TED dialogue opens up a platform where academicians, intellectuals and common people examine the road map forward. Opening the door of dialogue is key to the closed mind of a man. Small step it may sound but this small opening is a huge progress form debauchery and mental depravity of an apparatus that allowed no dissent under Saddam.

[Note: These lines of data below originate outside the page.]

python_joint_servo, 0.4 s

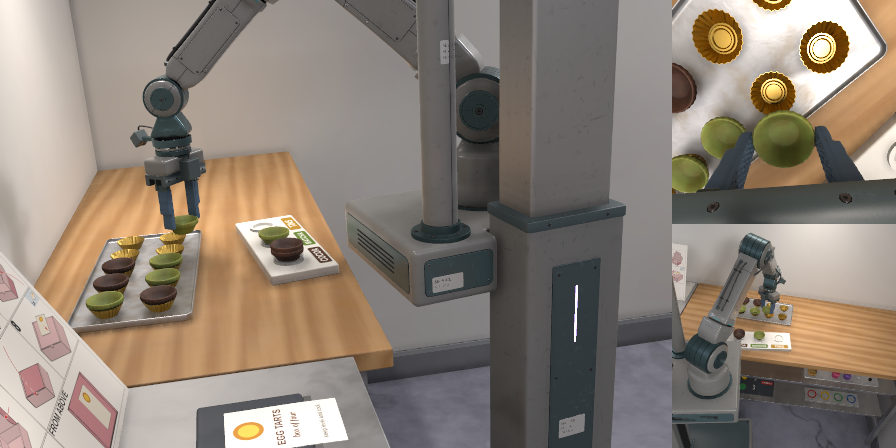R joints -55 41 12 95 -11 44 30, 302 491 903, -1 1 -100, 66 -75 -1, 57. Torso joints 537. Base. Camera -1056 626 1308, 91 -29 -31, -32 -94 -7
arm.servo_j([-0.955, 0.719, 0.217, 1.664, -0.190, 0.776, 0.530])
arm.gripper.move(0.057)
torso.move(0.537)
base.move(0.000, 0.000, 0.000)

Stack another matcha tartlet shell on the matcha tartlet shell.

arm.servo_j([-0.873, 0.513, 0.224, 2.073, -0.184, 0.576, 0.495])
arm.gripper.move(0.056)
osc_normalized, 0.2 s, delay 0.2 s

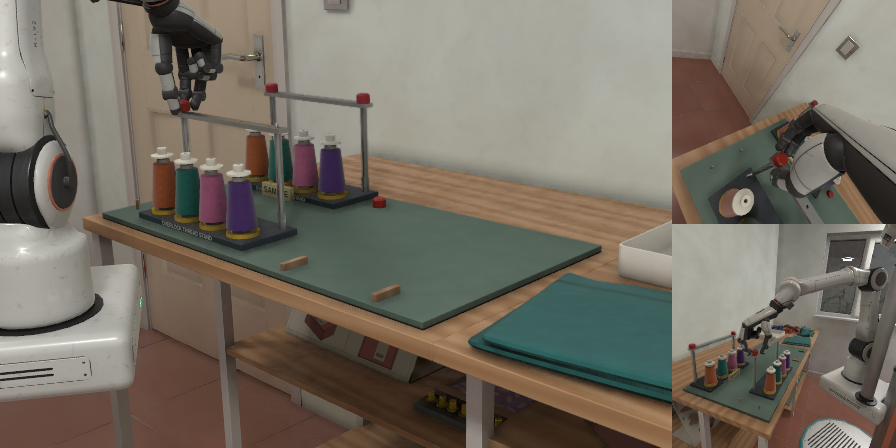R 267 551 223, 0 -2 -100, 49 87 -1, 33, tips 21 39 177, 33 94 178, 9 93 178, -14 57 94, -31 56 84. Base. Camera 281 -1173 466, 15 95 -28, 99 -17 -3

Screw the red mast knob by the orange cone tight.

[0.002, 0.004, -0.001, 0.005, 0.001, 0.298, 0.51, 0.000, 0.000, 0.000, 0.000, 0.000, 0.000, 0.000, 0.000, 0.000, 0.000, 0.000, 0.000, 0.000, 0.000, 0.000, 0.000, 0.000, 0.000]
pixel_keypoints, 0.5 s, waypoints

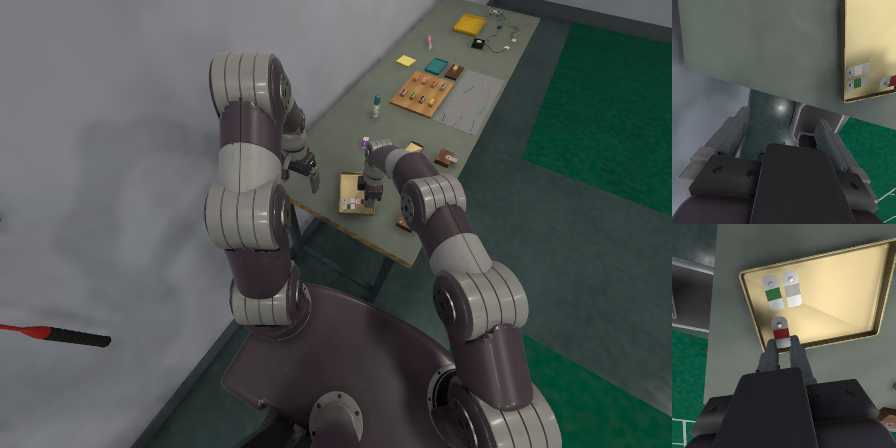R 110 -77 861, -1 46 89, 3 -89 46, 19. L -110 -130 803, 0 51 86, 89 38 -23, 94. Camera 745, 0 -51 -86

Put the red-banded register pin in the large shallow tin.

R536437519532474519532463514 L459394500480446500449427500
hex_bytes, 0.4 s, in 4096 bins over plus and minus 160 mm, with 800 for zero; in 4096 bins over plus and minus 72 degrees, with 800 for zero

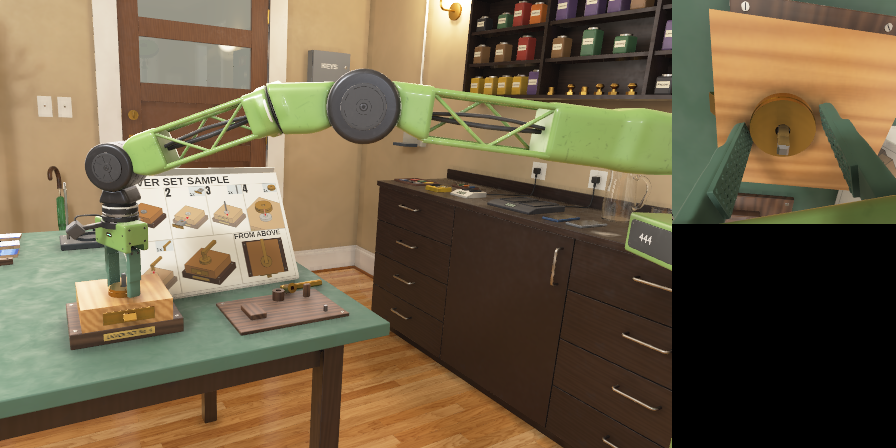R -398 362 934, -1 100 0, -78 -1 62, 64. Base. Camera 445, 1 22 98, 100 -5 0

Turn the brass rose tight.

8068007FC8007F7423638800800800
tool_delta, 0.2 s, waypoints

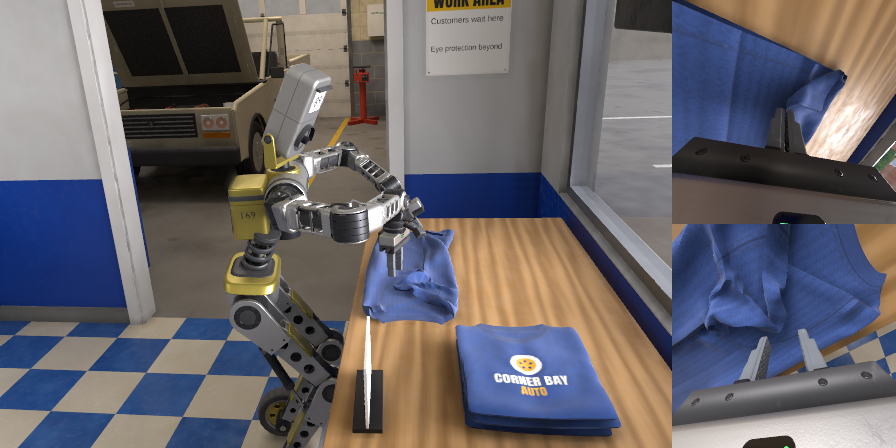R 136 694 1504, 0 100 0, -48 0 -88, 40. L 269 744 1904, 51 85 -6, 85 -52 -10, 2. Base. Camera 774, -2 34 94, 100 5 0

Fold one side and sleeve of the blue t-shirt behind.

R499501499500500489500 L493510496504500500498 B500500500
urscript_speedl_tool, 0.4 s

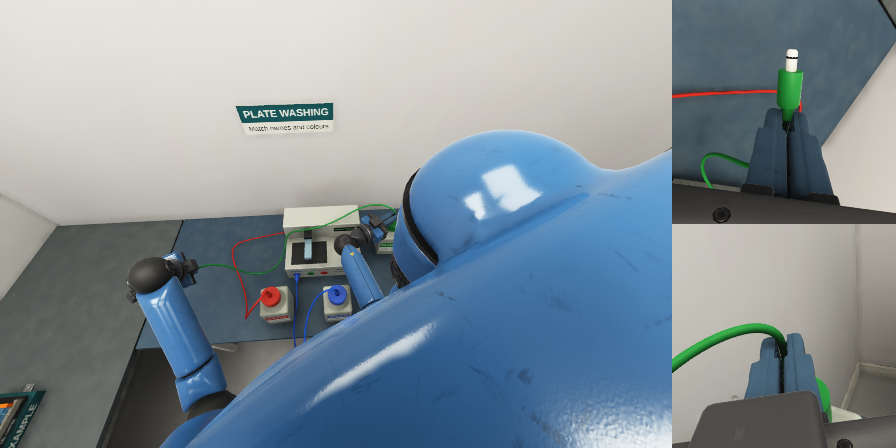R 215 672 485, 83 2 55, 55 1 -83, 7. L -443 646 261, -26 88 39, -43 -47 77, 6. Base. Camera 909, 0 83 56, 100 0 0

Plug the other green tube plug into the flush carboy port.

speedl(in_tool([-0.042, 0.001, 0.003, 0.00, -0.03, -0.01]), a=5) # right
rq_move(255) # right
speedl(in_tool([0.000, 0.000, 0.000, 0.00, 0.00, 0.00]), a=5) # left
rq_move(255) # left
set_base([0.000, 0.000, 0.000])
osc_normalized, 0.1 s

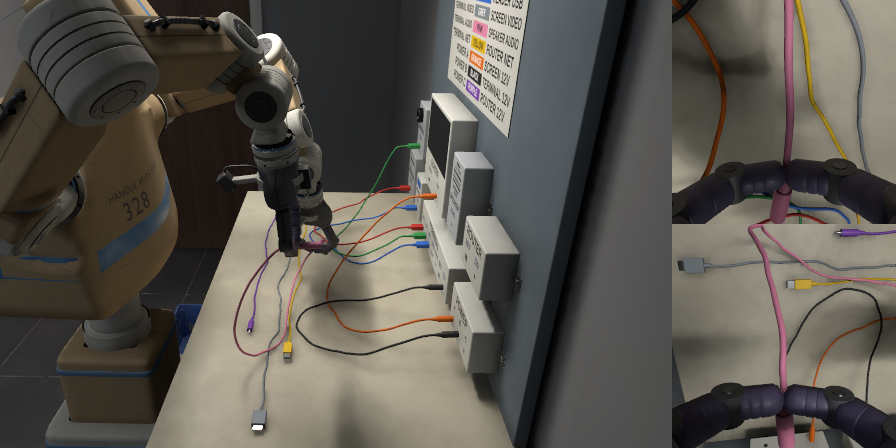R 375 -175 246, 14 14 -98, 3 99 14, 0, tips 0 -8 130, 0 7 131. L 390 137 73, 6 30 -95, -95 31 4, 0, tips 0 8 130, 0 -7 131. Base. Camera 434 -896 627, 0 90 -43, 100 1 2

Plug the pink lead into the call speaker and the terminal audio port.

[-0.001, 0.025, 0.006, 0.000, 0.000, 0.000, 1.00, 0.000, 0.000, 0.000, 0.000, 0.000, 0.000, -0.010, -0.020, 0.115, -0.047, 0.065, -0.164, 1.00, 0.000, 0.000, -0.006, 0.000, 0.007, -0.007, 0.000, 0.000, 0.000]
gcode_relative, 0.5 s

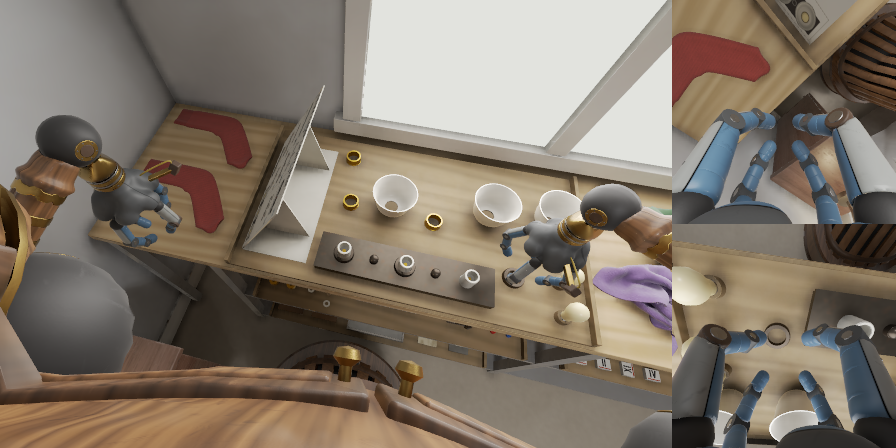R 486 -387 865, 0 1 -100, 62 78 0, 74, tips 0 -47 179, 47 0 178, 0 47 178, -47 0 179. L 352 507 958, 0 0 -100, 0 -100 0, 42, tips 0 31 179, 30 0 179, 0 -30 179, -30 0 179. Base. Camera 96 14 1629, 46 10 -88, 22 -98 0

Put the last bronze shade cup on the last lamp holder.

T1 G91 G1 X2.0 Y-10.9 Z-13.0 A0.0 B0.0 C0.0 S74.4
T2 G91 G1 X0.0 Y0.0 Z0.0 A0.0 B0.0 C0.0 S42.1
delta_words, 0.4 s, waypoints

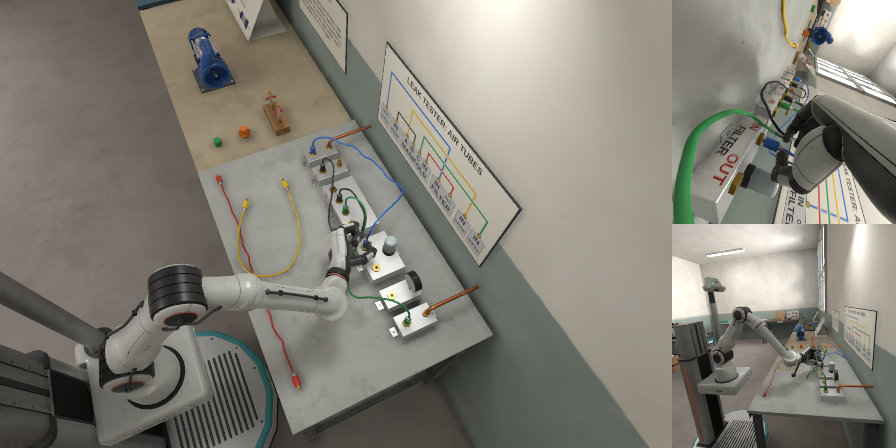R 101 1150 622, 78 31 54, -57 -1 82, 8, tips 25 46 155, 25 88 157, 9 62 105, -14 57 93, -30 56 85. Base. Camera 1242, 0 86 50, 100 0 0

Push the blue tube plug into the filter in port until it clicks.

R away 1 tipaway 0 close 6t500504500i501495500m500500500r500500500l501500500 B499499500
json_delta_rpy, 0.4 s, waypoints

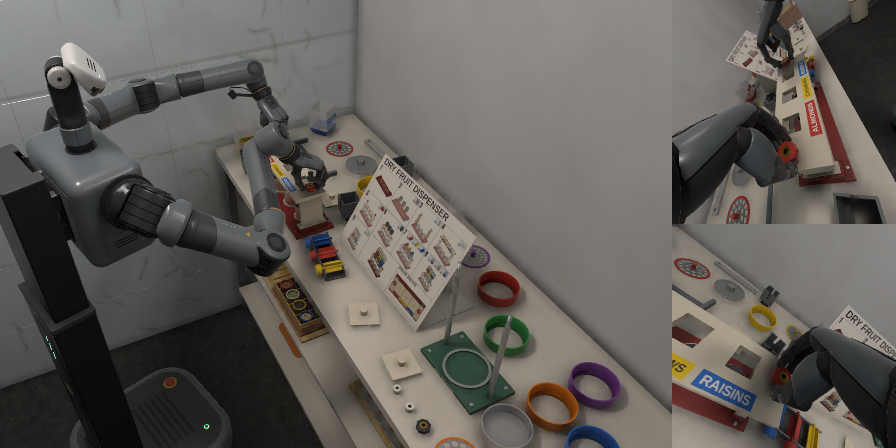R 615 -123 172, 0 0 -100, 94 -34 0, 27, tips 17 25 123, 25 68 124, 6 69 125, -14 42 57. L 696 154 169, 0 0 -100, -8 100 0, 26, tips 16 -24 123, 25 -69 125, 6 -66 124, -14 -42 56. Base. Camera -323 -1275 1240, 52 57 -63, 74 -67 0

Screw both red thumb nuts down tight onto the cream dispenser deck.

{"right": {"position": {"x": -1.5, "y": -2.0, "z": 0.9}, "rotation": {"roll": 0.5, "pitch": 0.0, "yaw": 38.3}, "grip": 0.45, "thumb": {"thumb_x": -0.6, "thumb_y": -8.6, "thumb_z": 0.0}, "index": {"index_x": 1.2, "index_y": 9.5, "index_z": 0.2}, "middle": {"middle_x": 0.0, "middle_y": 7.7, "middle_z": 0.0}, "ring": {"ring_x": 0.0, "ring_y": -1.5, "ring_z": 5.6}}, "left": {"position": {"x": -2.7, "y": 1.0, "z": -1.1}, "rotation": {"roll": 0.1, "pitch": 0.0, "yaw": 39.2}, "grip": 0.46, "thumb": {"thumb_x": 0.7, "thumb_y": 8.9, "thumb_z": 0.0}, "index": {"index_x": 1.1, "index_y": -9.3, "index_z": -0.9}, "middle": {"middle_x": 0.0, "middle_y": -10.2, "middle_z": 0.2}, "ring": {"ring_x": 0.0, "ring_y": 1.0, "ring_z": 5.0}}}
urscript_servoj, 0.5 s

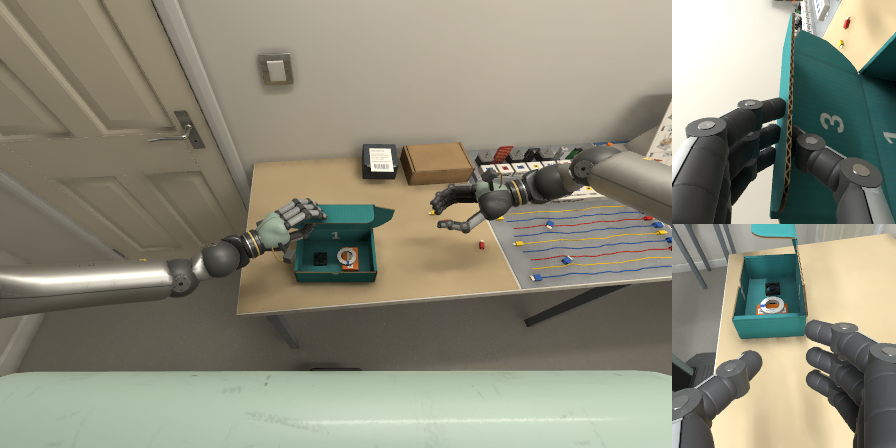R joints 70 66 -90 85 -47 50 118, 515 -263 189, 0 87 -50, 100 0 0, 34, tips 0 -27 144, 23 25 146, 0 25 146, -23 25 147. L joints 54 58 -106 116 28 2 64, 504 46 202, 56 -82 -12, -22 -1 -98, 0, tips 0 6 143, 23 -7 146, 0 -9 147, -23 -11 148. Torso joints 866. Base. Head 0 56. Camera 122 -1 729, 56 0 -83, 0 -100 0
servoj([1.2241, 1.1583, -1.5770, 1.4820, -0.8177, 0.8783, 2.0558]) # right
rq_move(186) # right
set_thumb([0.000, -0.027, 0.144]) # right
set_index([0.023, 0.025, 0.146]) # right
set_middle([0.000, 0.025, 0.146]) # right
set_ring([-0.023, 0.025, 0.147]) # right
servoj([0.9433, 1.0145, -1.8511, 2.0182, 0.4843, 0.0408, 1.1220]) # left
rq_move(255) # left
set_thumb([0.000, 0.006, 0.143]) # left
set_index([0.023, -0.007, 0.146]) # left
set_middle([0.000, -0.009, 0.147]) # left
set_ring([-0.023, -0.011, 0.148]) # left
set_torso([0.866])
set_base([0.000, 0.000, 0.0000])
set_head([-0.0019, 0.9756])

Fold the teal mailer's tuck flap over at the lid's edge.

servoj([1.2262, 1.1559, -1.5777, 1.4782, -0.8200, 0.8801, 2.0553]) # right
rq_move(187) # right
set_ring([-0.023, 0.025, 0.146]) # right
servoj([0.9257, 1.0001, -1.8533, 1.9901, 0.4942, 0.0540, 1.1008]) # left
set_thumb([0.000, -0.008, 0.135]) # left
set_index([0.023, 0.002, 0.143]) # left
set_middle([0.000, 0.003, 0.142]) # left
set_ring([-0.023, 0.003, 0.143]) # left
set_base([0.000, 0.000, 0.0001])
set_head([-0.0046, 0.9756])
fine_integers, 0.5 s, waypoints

Some may argue with me that I seeing too much in opening of TED in Baghdad. It may be, but if Thomas L. Friedman’s can make global war and peace assumptions based on nations where McDonalds exists; I see no reservation to make a comparison that where TED exists pluralism will find its nascent roots firmly implanted. Thomas L. Friedman’s in 1999 in his book The ‘Lexus and the Olive Tree’ made the observation that: “No two countries that both had McDonald’s had fought a war against each other since each got its McDonald’s”. A kind of tongue-in-cheek, his point was that due to globalization, countries that have made strong economic ties with one another have too much to lose to ever go to war with one another. While the observation have some truth, the conclusions to be drawn are uncertain.

This is culmination of a dream, emergence of a society where free forums of ideas can become centre of academy and intellectual activity. Ted opens its doors in Baghdad! Free thinking is an absolute must for a nation, a dialogue where we agree to disagree but continue to discuss the options, as it happens here right on Iranina.com. Under Saddam this would be just not thinkable! The dividend of the freedom of mind. I wrote this in 2005, it is a pride to see Ted opening its doors in Baghdad Dar-ul- Salam of Mesopotamia.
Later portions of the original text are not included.